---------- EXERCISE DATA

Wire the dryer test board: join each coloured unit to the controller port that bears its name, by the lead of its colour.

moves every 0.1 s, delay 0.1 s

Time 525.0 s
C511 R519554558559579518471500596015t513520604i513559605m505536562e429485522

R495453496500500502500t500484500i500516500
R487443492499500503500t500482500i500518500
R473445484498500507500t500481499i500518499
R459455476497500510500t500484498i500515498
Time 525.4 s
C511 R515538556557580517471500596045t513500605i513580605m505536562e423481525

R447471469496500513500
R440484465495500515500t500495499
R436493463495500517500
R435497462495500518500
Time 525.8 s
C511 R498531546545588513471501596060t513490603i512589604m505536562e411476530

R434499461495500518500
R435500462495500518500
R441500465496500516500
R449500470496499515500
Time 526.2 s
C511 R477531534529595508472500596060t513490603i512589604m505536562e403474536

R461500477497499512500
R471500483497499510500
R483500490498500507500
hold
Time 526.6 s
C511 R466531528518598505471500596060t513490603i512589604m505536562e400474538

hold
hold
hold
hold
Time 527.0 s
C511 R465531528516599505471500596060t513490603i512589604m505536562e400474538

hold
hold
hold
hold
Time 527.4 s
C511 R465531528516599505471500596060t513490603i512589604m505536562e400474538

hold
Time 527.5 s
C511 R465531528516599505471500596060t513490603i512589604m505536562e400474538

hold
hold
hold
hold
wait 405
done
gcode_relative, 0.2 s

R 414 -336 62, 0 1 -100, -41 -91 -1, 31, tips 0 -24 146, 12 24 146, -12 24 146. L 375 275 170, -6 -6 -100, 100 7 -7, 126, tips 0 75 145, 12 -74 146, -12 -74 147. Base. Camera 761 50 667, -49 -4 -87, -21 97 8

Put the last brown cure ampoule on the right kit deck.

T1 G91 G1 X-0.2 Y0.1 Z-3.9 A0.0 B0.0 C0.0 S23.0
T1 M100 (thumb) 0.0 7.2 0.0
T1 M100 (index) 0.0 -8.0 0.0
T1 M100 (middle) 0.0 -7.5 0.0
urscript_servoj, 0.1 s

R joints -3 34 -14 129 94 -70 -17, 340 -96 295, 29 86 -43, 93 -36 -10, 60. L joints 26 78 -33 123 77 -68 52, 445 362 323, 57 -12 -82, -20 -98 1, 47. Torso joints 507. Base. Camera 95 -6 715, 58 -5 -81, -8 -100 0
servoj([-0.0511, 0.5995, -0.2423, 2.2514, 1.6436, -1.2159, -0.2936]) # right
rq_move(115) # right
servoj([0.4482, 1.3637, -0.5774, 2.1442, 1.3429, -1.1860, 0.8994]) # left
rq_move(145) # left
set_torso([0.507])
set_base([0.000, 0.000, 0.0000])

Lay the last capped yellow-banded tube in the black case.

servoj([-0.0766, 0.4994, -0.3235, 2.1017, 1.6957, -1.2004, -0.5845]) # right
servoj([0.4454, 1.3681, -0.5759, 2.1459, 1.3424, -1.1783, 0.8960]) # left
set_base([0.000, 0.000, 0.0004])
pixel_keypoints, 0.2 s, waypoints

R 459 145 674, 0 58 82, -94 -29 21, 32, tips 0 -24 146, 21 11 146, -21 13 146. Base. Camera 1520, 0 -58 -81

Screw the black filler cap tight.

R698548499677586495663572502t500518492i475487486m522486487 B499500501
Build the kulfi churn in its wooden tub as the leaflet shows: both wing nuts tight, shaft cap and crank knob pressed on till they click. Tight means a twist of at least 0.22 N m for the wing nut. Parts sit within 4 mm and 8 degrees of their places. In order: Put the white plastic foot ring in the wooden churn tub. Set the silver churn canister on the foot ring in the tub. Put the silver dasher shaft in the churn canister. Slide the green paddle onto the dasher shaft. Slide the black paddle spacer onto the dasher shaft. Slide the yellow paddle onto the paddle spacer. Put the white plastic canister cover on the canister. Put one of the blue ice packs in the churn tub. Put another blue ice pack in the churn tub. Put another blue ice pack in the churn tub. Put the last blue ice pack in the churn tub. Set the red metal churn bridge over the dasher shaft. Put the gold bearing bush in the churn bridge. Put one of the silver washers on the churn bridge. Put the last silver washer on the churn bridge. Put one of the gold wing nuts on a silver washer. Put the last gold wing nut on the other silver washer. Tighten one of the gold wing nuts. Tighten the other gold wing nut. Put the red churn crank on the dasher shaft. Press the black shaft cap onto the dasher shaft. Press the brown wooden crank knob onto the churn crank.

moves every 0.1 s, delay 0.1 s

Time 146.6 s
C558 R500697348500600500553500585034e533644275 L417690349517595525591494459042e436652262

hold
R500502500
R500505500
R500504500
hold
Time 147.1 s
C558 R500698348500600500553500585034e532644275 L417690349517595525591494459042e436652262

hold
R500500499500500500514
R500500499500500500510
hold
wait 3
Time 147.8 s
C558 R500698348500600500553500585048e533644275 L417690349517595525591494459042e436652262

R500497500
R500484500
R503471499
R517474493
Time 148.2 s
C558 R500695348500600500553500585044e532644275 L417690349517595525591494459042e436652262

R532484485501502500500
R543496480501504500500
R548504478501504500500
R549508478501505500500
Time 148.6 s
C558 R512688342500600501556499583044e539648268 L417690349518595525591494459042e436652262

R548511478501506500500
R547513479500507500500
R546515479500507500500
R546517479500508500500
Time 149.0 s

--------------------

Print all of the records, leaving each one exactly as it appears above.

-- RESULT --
Wire the dryer test board: join each coloured unit to the controller port that bears its name, by the lead of its colour.

moves every 0.1 s, delay 0.1 s

Time 525.0 s
C511 R519554558559579518471500596015t513520604i513559605m505536562e429485522

R495453496500500502500t500484500i500516500
R487443492499500503500t500482500i500518500
R473445484498500507500t500481499i500518499
R459455476497500510500t500484498i500515498
Time 525.4 s
C511 R515538556557580517471500596045t513500605i513580605m505536562e423481525

R447471469496500513500
R440484465495500515500t500495499
R436493463495500517500
R435497462495500518500
Time 525.8 s
C511 R498531546545588513471501596060t513490603i512589604m505536562e411476530

R434499461495500518500
R435500462495500518500
R441500465496500516500
R449500470496499515500
Time 526.2 s
C511 R477531534529595508472500596060t513490603i512589604m505536562e403474536

R461500477497499512500
R471500483497499510500
R483500490498500507500
hold
Time 526.6 s
C511 R466531528518598505471500596060t513490603i512589604m505536562e400474538

hold
hold
hold
hold
Time 527.0 s
C511 R465531528516599505471500596060t513490603i512589604m505536562e400474538

hold
hold
hold
hold
Time 527.4 s
C511 R465531528516599505471500596060t513490603i512589604m505536562e400474538

hold
Time 527.5 s
C511 R465531528516599505471500596060t513490603i512589604m505536562e400474538

hold
hold
hold
hold
wait 405
done
gcode_relative, 0.2 s

R 414 -336 62, 0 1 -100, -41 -91 -1, 31, tips 0 -24 146, 12 24 146, -12 24 146. L 375 275 170, -6 -6 -100, 100 7 -7, 126, tips 0 75 145, 12 -74 146, -12 -74 147. Base. Camera 761 50 667, -49 -4 -87, -21 97 8

Put the last brown cure ampoule on the right kit deck.

T1 G91 G1 X-0.2 Y0.1 Z-3.9 A0.0 B0.0 C0.0 S23.0
T1 M100 (thumb) 0.0 7.2 0.0
T1 M100 (index) 0.0 -8.0 0.0
T1 M100 (middle) 0.0 -7.5 0.0
urscript_servoj, 0.1 s

R joints -3 34 -14 129 94 -70 -17, 340 -96 295, 29 86 -43, 93 -36 -10, 60. L joints 26 78 -33 123 77 -68 52, 445 362 323, 57 -12 -82, -20 -98 1, 47. Torso joints 507. Base. Camera 95 -6 715, 58 -5 -81, -8 -100 0
servoj([-0.0511, 0.5995, -0.2423, 2.2514, 1.6436, -1.2159, -0.2936]) # right
rq_move(115) # right
servoj([0.4482, 1.3637, -0.5774, 2.1442, 1.3429, -1.1860, 0.8994]) # left
rq_move(145) # left
set_torso([0.507])
set_base([0.000, 0.000, 0.0000])

Lay the last capped yellow-banded tube in the black case.

servoj([-0.0766, 0.4994, -0.3235, 2.1017, 1.6957, -1.2004, -0.5845]) # right
servoj([0.4454, 1.3681, -0.5759, 2.1459, 1.3424, -1.1783, 0.8960]) # left
set_base([0.000, 0.000, 0.0004])
pixel_keypoints, 0.2 s, waypoints

R 459 145 674, 0 58 82, -94 -29 21, 32, tips 0 -24 146, 21 11 146, -21 13 146. Base. Camera 1520, 0 -58 -81

Screw the black filler cap tight.

R698548499677586495663572502t500518492i475487486m522486487 B499500501
Build the kulfi churn in its wooden tub as the leaflet shows: both wing nuts tight, shaft cap and crank knob pressed on till they click. Tight means a twist of at least 0.22 N m for the wing nut. Parts sit within 4 mm and 8 degrees of their places. In order: Put the white plastic foot ring in the wooden churn tub. Set the silver churn canister on the foot ring in the tub. Put the silver dasher shaft in the churn canister. Slide the green paddle onto the dasher shaft. Slide the black paddle spacer onto the dasher shaft. Slide the yellow paddle onto the paddle spacer. Put the white plastic canister cover on the canister. Put one of the blue ice packs in the churn tub. Put another blue ice pack in the churn tub. Put another blue ice pack in the churn tub. Put the last blue ice pack in the churn tub. Set the red metal churn bridge over the dasher shaft. Put the gold bearing bush in the churn bridge. Put one of the silver washers on the churn bridge. Put the last silver washer on the churn bridge. Put one of the gold wing nuts on a silver washer. Put the last gold wing nut on the other silver washer. Tighten one of the gold wing nuts. Tighten the other gold wing nut. Put the red churn crank on the dasher shaft. Press the black shaft cap onto the dasher shaft. Press the brown wooden crank knob onto the churn crank.

moves every 0.1 s, delay 0.1 s

Time 146.6 s
C558 R500697348500600500553500585034e533644275 L417690349517595525591494459042e436652262

hold
R500502500
R500505500
R500504500
hold
Time 147.1 s
C558 R500698348500600500553500585034e532644275 L417690349517595525591494459042e436652262

hold
R500500499500500500514
R500500499500500500510
hold
wait 3
Time 147.8 s
C558 R500698348500600500553500585048e533644275 L417690349517595525591494459042e436652262

R500497500
R500484500
R503471499
R517474493
Time 148.2 s
C558 R500695348500600500553500585044e532644275 L417690349517595525591494459042e436652262

R532484485501502500500
R543496480501504500500
R548504478501504500500
R549508478501505500500
Time 148.6 s
C558 R512688342500600501556499583044e539648268 L417690349518595525591494459042e436652262

R548511478501506500500
R547513479500507500500
R546515479500507500500
R546517479500508500500
Time 149.0 s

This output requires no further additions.